XGBoost Overfitting Analysis: A Numerical Study

Research Project | Forecasting Seminar | TUM | Winter 2025/26

Overview

This repository contains a comprehensive numerical study investigating whether XGBoost suffers from overfitting in time series forecasting tasks, and how it can be prevented through regularization and hyperparameter tuning.

Research Questions

Fundamental Question

Does XGBoost have an overfitting problem, and how can it be prevented?

Research Question 1 (RQ1)

How stable does the generalization of XGBoost vs. RandomForest remain as data noise increases?

• Compares two default and tuned model configurations
• Tests robustness under increasing noise levels (0%, 5%, 10%, 20%, 50%)
• Measures generalization gap as indicator of overfitting

Research Question 2 (RQ2)

RQ2.1: Which XGBoost hyperparameters have the strongest quantitative effect on overfitting?

• Evaluates 7 XGBoost hyperparameters across 3 levels (low, default, high)
• Measures impact on generalization gap via Random Forest feature importance
• Uses ceteris paribus (all else equal) experimental design

RQ2.2: How do these XGBoost hyperparameters affect predictive performance (test RMSE)?

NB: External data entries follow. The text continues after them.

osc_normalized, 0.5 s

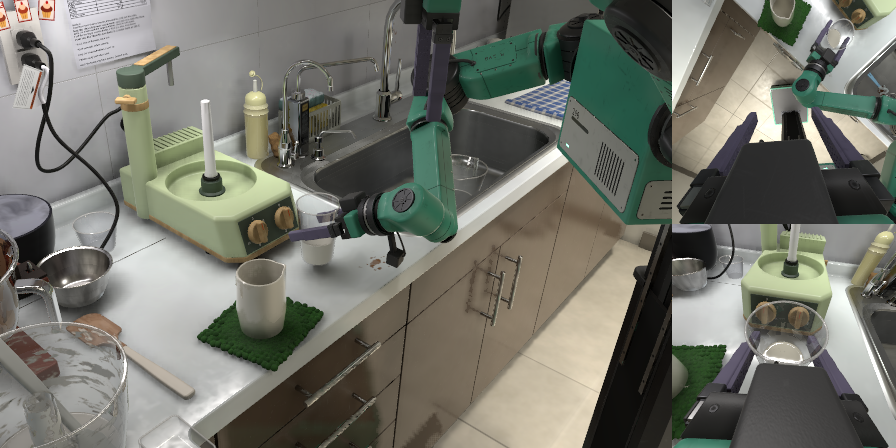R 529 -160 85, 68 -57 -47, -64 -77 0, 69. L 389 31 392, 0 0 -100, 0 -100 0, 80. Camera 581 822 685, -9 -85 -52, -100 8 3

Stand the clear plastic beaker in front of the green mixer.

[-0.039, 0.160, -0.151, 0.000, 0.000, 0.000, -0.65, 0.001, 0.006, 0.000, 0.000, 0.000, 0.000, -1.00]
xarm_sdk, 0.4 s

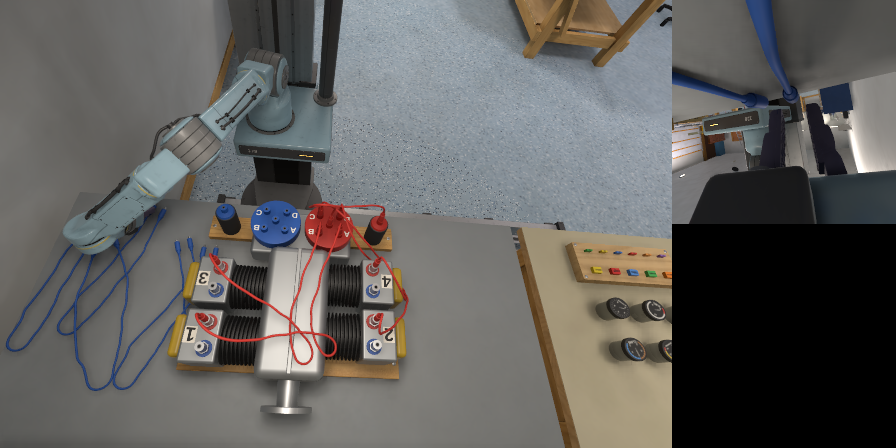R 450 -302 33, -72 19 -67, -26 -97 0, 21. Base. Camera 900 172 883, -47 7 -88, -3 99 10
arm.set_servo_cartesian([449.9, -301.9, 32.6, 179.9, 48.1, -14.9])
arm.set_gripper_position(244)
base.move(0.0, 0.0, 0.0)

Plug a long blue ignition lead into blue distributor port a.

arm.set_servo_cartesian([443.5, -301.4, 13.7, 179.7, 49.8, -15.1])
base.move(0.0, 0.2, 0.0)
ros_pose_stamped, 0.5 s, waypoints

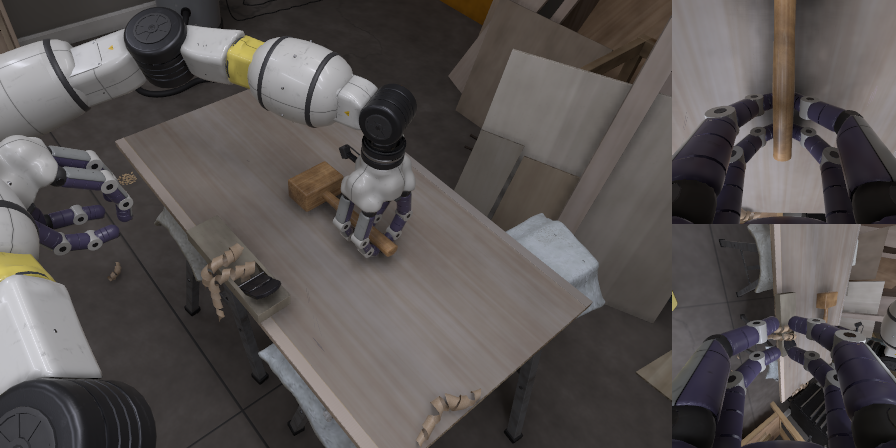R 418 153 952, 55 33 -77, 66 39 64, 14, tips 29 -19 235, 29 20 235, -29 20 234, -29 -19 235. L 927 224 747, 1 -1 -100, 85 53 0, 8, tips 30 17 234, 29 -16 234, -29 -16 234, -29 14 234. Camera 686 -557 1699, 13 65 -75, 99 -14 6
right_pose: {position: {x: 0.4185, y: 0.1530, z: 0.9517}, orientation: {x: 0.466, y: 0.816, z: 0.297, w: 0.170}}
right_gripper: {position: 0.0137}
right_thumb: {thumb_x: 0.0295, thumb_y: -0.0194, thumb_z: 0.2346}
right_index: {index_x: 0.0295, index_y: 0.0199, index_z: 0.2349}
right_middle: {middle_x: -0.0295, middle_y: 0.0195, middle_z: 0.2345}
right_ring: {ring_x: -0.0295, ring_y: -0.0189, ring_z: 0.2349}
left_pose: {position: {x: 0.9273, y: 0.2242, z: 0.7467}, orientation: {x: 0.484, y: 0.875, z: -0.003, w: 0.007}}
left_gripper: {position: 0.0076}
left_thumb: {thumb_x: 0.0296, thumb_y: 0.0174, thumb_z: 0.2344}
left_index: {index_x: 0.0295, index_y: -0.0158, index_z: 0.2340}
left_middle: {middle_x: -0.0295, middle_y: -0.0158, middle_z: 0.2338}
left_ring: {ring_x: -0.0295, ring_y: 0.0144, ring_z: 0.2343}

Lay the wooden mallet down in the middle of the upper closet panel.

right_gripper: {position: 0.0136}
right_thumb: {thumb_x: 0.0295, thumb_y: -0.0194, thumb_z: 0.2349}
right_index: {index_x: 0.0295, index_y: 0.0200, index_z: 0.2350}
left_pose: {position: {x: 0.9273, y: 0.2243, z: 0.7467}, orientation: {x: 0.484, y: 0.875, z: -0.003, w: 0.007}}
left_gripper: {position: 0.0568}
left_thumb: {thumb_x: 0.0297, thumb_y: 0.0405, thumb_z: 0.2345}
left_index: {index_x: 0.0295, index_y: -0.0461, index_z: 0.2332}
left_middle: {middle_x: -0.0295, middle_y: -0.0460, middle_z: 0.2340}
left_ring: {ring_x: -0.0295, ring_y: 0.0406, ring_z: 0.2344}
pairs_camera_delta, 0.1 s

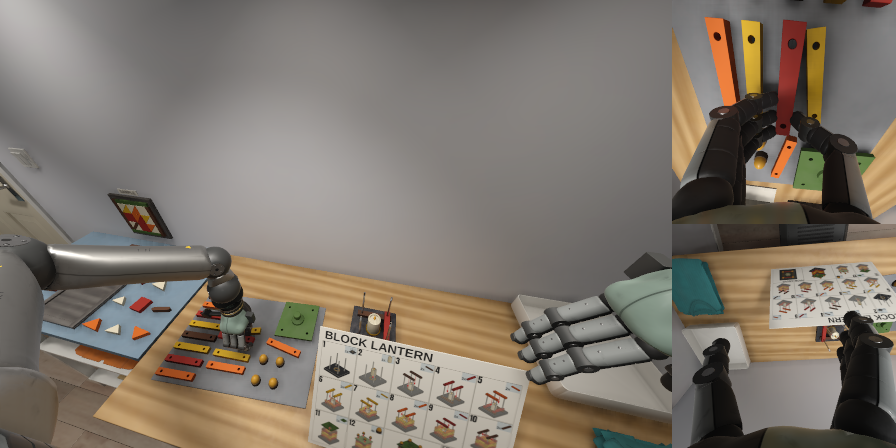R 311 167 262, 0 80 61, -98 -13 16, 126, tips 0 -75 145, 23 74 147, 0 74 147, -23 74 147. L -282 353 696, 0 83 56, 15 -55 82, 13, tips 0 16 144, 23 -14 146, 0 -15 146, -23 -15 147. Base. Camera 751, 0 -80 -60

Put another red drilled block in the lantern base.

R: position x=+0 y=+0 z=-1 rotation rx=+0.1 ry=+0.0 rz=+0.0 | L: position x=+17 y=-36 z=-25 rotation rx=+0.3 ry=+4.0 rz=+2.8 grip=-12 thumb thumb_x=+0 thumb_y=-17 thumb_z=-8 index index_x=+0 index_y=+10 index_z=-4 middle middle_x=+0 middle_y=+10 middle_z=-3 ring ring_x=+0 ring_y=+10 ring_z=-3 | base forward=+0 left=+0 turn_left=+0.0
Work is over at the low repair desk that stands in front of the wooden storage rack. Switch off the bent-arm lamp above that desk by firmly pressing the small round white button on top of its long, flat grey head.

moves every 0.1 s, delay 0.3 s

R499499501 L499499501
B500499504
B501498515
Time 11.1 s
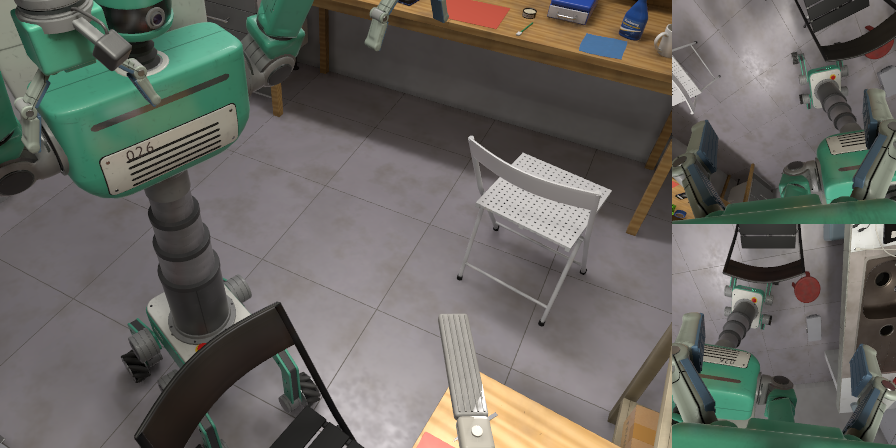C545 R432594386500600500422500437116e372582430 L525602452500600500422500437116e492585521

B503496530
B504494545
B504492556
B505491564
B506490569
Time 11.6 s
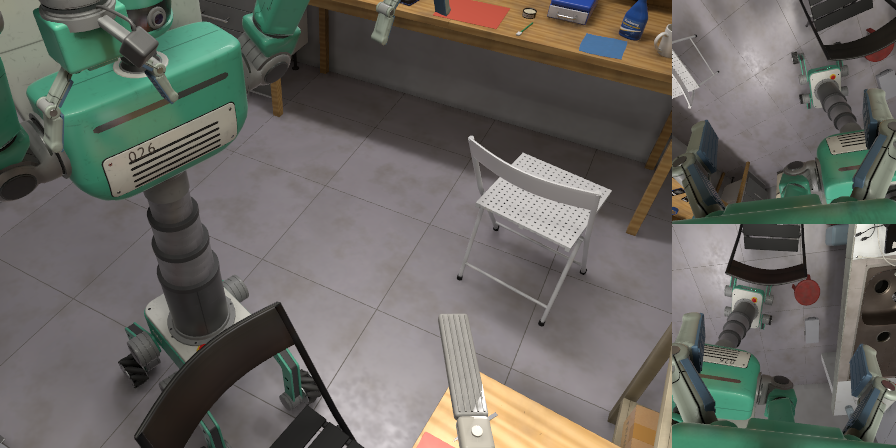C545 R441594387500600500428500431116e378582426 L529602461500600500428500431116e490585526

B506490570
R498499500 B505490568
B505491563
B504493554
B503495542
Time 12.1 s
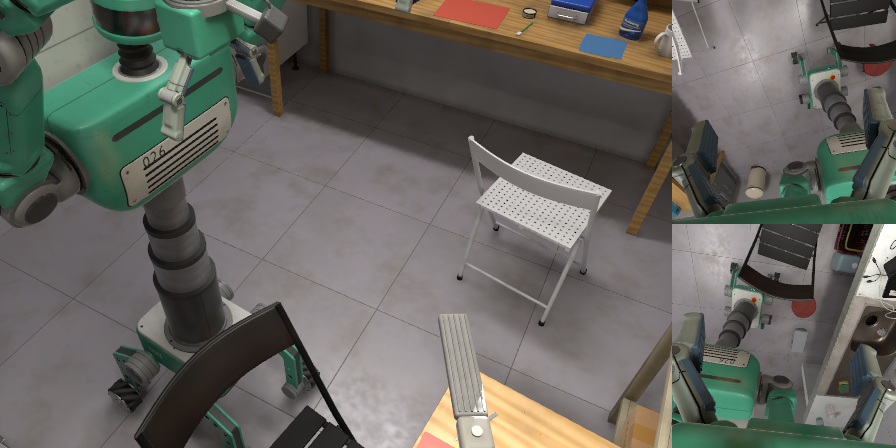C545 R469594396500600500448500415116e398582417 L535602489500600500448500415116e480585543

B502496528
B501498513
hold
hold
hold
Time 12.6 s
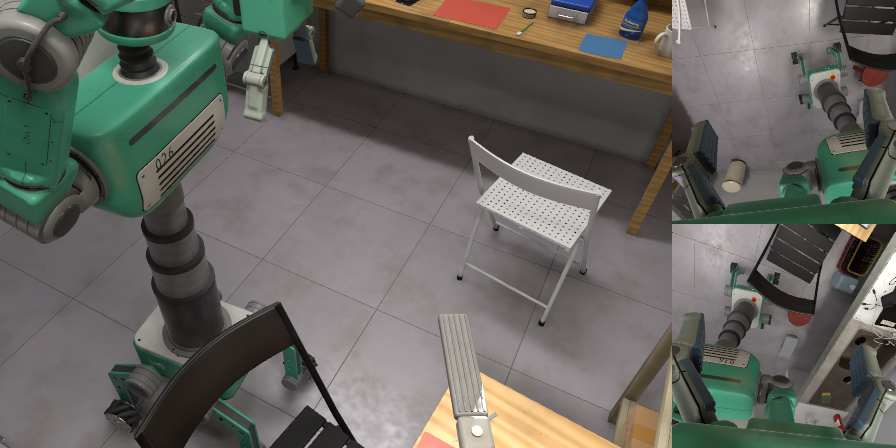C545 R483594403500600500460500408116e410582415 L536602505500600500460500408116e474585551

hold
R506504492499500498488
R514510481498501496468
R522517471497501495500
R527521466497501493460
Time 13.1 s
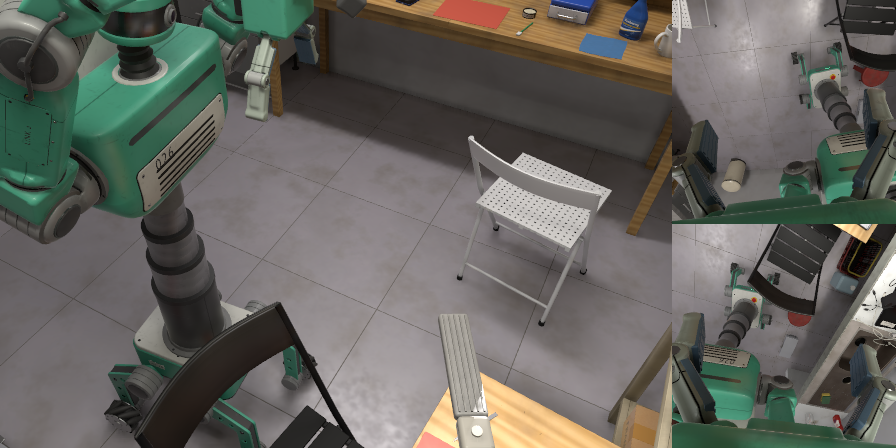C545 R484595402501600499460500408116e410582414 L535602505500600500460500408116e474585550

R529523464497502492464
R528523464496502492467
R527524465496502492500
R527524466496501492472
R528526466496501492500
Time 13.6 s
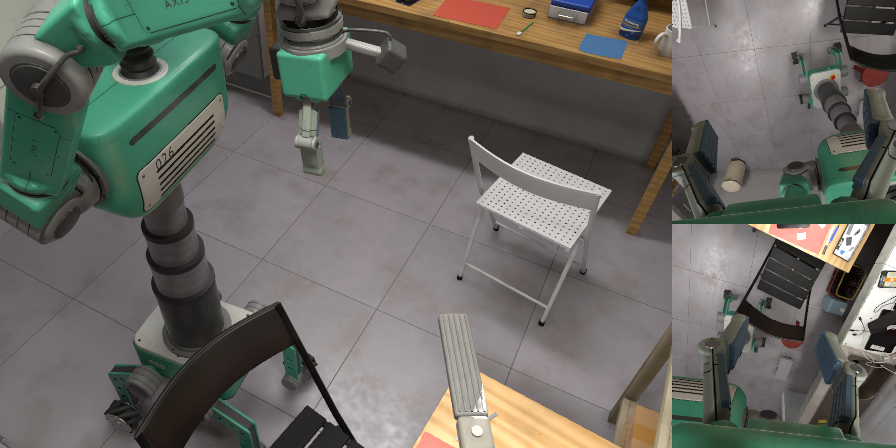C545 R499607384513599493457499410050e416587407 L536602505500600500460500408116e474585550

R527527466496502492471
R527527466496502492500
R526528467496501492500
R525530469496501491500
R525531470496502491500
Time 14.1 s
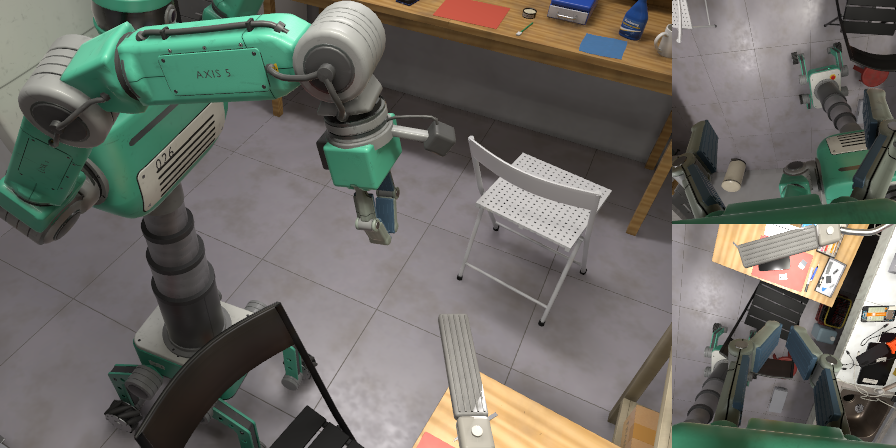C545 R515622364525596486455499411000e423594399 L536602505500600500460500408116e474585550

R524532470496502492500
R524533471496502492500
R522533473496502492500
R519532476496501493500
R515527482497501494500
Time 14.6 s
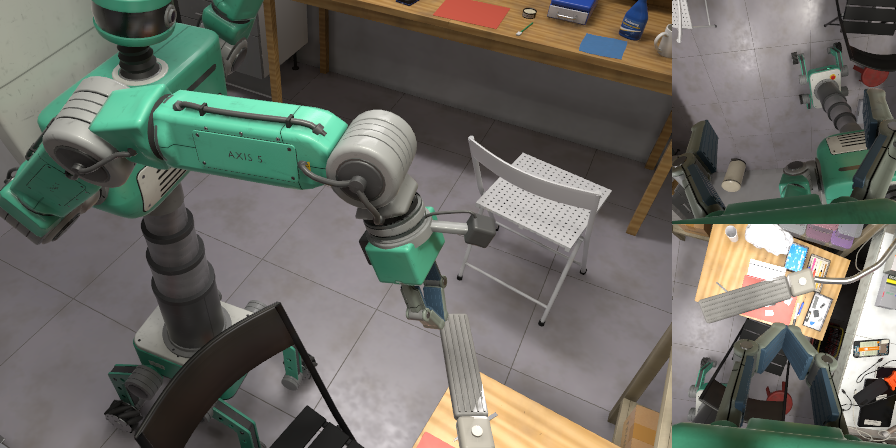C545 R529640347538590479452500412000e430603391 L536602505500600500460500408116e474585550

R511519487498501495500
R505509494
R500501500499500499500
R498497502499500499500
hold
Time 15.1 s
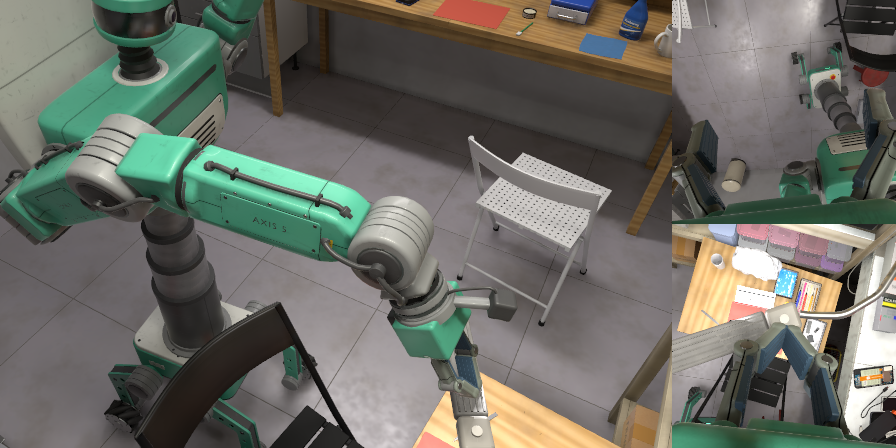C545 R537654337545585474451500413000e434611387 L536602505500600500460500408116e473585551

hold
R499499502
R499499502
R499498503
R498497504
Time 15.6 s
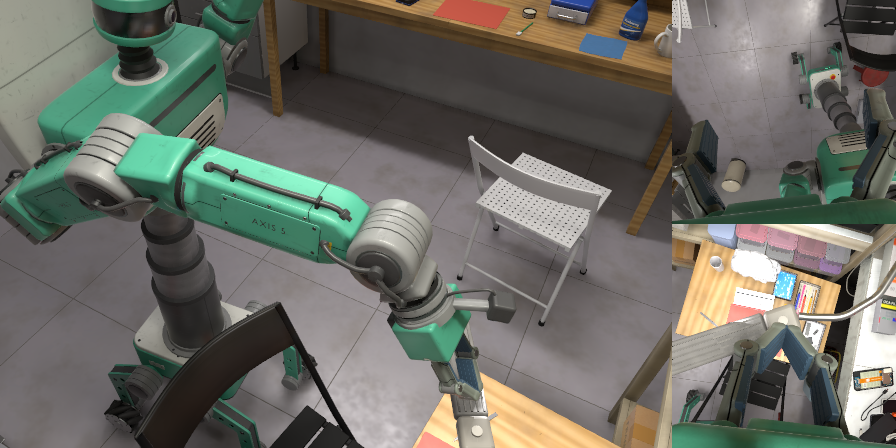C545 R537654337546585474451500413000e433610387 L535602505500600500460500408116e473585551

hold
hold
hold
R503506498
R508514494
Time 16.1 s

• Assesses trade-offs between accuracy and stability
• Identifies hyperparameters that improve both metrics vs. those with conflicts

Dataset

Rossmann Store Sales Dataset

• Time series: 2,000 retail stores
• Frequency: Daily observations
• Target: Daily sales per store (y)
• Features:
  • Lagged: Customer counts (lag-56 to avoid data leakage)
  • Temporal: Day of week, day of year, month, quarter
  • Static: Store type, assortment level, competition distance
  • Dynamic: Promotion, open/closed indicators, school holidays

Project Structure

.
├── README.md                           # This file
├── requirements.txt                    # Python dependencies
├── main.py                             # Main experiment runner
├── data/                               # Input datasets
│   ├── sales_data.csv                  # Daily sales per store
│   ├── metadata.csv                    # Store attributes
│   └── monthly/                        # (Supporting data)
├── src/                                # Source code
│   ├── __init__.py
│   └── forecasting_utils.py            # Data loading & cross-validation logic
├── results/                            # Experiment outputs
│   ├── question1_results.csv           # RQ1 evaluation metrics
│   ├── question2_results.csv           # RQ2 evaluation metrics
│   └── *_feature_importance.csv        # Feature importance tables
└── plots/                              # Visualizations & analysis scripts
    └── results_interpretation_v2.py    # Analysis & plotting

Methodology

Data Pipeline

1. Data Loading & Preprocessing (src/forecasting_utils.py)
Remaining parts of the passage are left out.